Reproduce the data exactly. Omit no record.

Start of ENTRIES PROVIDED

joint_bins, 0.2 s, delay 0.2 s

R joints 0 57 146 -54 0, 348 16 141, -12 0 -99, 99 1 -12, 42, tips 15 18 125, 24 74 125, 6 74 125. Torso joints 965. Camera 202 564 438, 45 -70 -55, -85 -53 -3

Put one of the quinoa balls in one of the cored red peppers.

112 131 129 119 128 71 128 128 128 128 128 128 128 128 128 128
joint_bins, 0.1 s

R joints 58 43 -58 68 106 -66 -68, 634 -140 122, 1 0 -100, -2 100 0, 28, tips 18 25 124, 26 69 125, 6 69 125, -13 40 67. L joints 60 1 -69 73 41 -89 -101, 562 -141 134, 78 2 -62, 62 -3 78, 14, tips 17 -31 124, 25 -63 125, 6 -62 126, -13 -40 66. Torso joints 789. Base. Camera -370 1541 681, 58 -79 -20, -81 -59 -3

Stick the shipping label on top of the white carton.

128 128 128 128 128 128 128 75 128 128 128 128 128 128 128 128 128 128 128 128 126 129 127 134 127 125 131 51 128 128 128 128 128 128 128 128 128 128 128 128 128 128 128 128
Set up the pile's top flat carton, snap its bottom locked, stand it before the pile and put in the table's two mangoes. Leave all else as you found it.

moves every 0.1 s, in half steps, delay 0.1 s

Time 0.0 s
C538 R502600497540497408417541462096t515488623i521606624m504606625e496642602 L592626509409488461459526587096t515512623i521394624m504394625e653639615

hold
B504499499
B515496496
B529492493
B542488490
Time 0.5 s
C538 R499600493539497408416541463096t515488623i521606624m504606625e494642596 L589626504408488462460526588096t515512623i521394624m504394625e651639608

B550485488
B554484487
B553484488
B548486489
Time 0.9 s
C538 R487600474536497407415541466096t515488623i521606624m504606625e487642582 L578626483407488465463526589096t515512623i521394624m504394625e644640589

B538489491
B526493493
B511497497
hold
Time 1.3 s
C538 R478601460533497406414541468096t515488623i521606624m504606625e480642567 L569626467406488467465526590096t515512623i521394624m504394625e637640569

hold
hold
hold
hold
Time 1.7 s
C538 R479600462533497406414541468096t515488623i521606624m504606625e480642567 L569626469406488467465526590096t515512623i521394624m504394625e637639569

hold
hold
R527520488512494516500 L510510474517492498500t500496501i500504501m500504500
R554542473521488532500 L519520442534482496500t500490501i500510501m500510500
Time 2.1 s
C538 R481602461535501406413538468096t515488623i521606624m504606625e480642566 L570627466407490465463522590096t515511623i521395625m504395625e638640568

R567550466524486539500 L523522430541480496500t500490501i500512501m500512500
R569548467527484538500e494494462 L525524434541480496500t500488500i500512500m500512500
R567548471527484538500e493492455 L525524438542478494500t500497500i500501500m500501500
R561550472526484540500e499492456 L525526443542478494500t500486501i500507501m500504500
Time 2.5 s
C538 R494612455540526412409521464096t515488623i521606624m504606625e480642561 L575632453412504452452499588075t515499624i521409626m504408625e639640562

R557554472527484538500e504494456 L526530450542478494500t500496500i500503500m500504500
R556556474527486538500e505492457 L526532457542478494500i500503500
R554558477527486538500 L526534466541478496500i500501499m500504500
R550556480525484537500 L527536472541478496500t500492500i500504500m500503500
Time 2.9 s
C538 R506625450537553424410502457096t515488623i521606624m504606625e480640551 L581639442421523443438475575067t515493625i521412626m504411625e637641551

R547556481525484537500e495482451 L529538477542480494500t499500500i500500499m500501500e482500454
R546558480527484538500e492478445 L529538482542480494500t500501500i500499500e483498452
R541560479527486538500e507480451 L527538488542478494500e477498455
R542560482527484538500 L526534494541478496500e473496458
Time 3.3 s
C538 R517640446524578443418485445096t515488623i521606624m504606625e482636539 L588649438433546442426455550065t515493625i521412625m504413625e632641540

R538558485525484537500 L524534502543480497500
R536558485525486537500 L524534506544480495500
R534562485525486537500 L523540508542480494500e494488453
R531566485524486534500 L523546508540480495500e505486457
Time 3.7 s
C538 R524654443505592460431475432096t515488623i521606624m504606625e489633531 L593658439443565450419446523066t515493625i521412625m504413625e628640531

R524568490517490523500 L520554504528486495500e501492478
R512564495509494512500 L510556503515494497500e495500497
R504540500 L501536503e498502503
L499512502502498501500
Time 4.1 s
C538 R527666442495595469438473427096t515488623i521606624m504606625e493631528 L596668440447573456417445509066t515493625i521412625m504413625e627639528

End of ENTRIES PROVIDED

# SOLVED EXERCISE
joint_bins, 0.2 s, delay 0.2 s

R joints 0 57 146 -54 0, 348 16 141, -12 0 -99, 99 1 -12, 42, tips 15 18 125, 24 74 125, 6 74 125. Torso joints 965. Camera 202 564 438, 45 -70 -55, -85 -53 -3

Put one of the quinoa balls in one of the cored red peppers.

112 131 129 119 128 71 128 128 128 128 128 128 128 128 128 128
joint_bins, 0.1 s

R joints 58 43 -58 68 106 -66 -68, 634 -140 122, 1 0 -100, -2 100 0, 28, tips 18 25 124, 26 69 125, 6 69 125, -13 40 67. L joints 60 1 -69 73 41 -89 -101, 562 -141 134, 78 2 -62, 62 -3 78, 14, tips 17 -31 124, 25 -63 125, 6 -62 126, -13 -40 66. Torso joints 789. Base. Camera -370 1541 681, 58 -79 -20, -81 -59 -3

Stick the shipping label on top of the white carton.

128 128 128 128 128 128 128 75 128 128 128 128 128 128 128 128 128 128 128 128 126 129 127 134 127 125 131 51 128 128 128 128 128 128 128 128 128 128 128 128 128 128 128 128
Set up the pile's top flat carton, snap its bottom locked, stand it before the pile and put in the table's two mangoes. Leave all else as you found it.

moves every 0.1 s, in half steps, delay 0.1 s

Time 0.0 s
C538 R502600497540497408417541462096t515488623i521606624m504606625e496642602 L592626509409488461459526587096t515512623i521394624m504394625e653639615

hold
B504499499
B515496496
B529492493
B542488490
Time 0.5 s
C538 R499600493539497408416541463096t515488623i521606624m504606625e494642596 L589626504408488462460526588096t515512623i521394624m504394625e651639608

B550485488
B554484487
B553484488
B548486489
Time 0.9 s
C538 R487600474536497407415541466096t515488623i521606624m504606625e487642582 L578626483407488465463526589096t515512623i521394624m504394625e644640589

B538489491
B526493493
B511497497
hold
Time 1.3 s
C538 R478601460533497406414541468096t515488623i521606624m504606625e480642567 L569626467406488467465526590096t515512623i521394624m504394625e637640569

hold
hold
hold
hold
Time 1.7 s
C538 R479600462533497406414541468096t515488623i521606624m504606625e480642567 L569626469406488467465526590096t515512623i521394624m504394625e637639569

hold
hold
R527520488512494516500 L510510474517492498500t500496501i500504501m500504500
R554542473521488532500 L519520442534482496500t500490501i500510501m500510500
Time 2.1 s
C538 R481602461535501406413538468096t515488623i521606624m504606625e480642566 L570627466407490465463522590096t515511623i521395625m504395625e638640568

R567550466524486539500 L523522430541480496500t500490501i500512501m500512500
R569548467527484538500e494494462 L525524434541480496500t500488500i500512500m500512500
R567548471527484538500e493492455 L525524438542478494500t500497500i500501500m500501500
R561550472526484540500e499492456 L525526443542478494500t500486501i500507501m500504500
Time 2.5 s
C538 R494612455540526412409521464096t515488623i521606624m504606625e480642561 L575632453412504452452499588075t515499624i521409626m504408625e639640562

R557554472527484538500e504494456 L526530450542478494500t500496500i500503500m500504500
R556556474527486538500e505492457 L526532457542478494500i500503500
R554558477527486538500 L526534466541478496500i500501499m500504500
R550556480525484537500 L527536472541478496500t500492500i500504500m500503500
Time 2.9 s
C538 R506625450537553424410502457096t515488623i521606624m504606625e480640551 L581639442421523443438475575067t515493625i521412626m504411625e637641551

R547556481525484537500e495482451 L529538477542480494500t499500500i500500499m500501500e482500454
R546558480527484538500e492478445 L529538482542480494500t500501500i500499500e483498452
R541560479527486538500e507480451 L527538488542478494500e477498455
R542560482527484538500 L526534494541478496500e473496458
Time 3.3 s
C538 R517640446524578443418485445096t515488623i521606624m504606625e482636539 L588649438433546442426455550065t515493625i521412625m504413625e632641540

R538558485525484537500 L524534502543480497500
R536558485525486537500 L524534506544480495500
R534562485525486537500 L523540508542480494500e494488453
R531566485524486534500 L523546508540480495500e505486457
Time 3.7 s
C538 R524654443505592460431475432096t515488623i521606624m504606625e489633531 L593658439443565450419446523066t515493625i521412625m504413625e628640531

R524568490517490523500 L520554504528486495500e501492478
R512564495509494512500 L510556503515494497500e495500497
R504540500 L501536503e498502503
L499512502502498501500
Time 4.1 s
C538 R527666442495595469438473427096t515488623i521606624m504606625e493631528 L596668440447573456417445509066t515493625i521412625m504413625e627639528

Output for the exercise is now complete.